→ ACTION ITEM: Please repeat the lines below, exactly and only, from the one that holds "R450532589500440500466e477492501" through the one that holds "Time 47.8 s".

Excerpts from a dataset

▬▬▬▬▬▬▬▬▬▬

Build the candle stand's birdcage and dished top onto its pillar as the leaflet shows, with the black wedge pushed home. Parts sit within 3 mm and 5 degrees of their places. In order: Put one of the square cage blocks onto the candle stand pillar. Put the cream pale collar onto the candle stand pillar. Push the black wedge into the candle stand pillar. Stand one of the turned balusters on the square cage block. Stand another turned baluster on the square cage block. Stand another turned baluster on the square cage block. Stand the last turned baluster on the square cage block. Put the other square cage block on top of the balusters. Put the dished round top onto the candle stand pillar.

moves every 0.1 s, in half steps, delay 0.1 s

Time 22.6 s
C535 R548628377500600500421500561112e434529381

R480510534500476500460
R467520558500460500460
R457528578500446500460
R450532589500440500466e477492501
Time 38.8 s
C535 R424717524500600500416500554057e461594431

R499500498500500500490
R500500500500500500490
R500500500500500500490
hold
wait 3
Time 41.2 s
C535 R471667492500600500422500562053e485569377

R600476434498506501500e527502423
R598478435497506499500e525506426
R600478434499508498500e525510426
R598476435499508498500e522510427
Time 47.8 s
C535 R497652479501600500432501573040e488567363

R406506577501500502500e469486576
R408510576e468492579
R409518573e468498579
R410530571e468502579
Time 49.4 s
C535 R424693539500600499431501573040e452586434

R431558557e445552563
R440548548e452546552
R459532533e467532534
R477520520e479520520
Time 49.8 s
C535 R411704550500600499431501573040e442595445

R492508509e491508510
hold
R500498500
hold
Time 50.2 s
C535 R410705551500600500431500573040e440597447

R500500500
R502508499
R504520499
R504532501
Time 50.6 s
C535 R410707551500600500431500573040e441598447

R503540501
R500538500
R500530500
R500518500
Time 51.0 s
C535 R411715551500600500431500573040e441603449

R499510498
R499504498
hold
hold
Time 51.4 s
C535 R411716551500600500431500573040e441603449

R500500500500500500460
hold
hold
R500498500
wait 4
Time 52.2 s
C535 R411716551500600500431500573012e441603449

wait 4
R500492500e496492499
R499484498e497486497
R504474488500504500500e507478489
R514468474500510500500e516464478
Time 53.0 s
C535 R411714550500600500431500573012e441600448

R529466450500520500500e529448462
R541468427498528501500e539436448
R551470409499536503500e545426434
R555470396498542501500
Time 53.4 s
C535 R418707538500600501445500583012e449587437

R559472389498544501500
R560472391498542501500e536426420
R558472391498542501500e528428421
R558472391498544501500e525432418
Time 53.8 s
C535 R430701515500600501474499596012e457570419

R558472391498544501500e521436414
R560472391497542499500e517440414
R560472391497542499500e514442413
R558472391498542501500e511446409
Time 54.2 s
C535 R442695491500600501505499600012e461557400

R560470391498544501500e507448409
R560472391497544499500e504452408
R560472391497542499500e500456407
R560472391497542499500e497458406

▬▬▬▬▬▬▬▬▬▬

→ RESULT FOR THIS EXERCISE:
R450532589500440500466e477492501
Time 38.8 s
C535 R424717524500600500416500554057e461594431

R499500498500500500490
R500500500500500500490
R500500500500500500490
hold
wait 3
Time 41.2 s
C535 R471667492500600500422500562053e485569377

R600476434498506501500e527502423
R598478435497506499500e525506426
R600478434499508498500e525510426
R598476435499508498500e522510427
Time 47.8 s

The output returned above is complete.